A limited liability company (LLC) is a popular form of business entity that provides its owners with the liability protection of a corporation without all of the required corporate formalities. An LLC's owners, called members, typically create an LLC by filing articles of organization with the appropriate state office—often with the help of an online service provider. An operating agreement, which serves as a contract among the members laying out the specifics of how they will run the business, governs an LLC's actual day-to-day operations.
If you are an LLC member and want to leave the company, the operating agreement should spell out the procedure that you must follow. However, if your LLC lacks an operating agreement or that agreement is silent on the topic, state statutes generally provide a default framework. Typically, a member leaves an LLC by voluntarily withdrawing or by transferring their interest in the company to another person or entity.
Consult your operating agreement to determine the procedure for withdrawing. Generally, you must give written notice to the other members, and sometimes this is all that is necessary. The operating agreement or state statutes may also require that the other members consent to your leaving. Alternatively, the operating agreement may obligate the other members to buy out your share of the company at a set price.
Upon your departure, you are entitled to compensation for your share of the LLC's assets and income, usually commensurate with your investment in the company. If the operating agreement does not specify how to determine the amount of compensation, you may need to hire an expert to evaluate the company and your share in it. You may also want to consult an attorney to protect your interests during this process, particularly if you and the other members can't agree on the numbers. Be aware that if you leave the LLC without following the steps in the operating agreement, you are in breach of that agreement and can be liable to the other members for damages.
Transfer or Assignment of Interest
Another way to leave an LLC is to transfer or assign your financial interest to someone else. Again, the operating agreement should explain how to take this step. That agreement may require you to give the other members the right of first refusal—that is, you may have to offer the other members the opportunity to buy your interest before you can transfer it to a nonmember. The operating agreement may also prohibit you from transferring your interest without the other members' consent.

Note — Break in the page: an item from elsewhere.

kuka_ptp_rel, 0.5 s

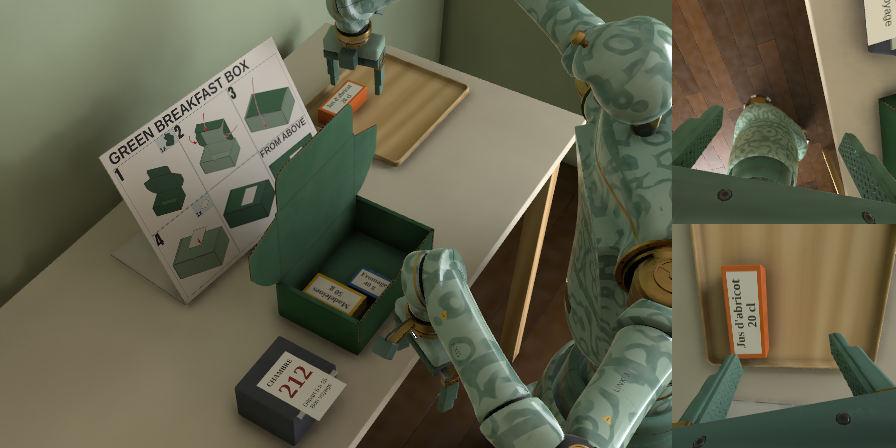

Other Ways to Leave an LLC
Under the operating agreement or state law, bankruptcy may terminate an individual or business entity's membership in an LLC or require the LLC to dissolve. Bankruptcy law is complicated, however, and a thorough examination of its effects on an LLC is beyond this article's scope. Additionally, if a business entity is a member of an LLC and it dissolves, its membership in the LLC terminates. Similarly, when an individual member of an LLC dies or is declared incompetent, his membership ends unless the operating agreement says otherwise.
Reporting Changes in the LLC's Membership
Note that some states require an LLC to report changes in its membership to the appropriate state office. Typically, that office is the one with which the LLC filed its original articles of incorporation or where it files annual reports.
Leaving an LLC is often more complicated than starting one, especially if relationships among the members are contentious. It is usually advisable to consult an attorney during this process to make sure you take all of the necessary steps to sever your relationship with the company and prevent any further legal obligations or liabilities.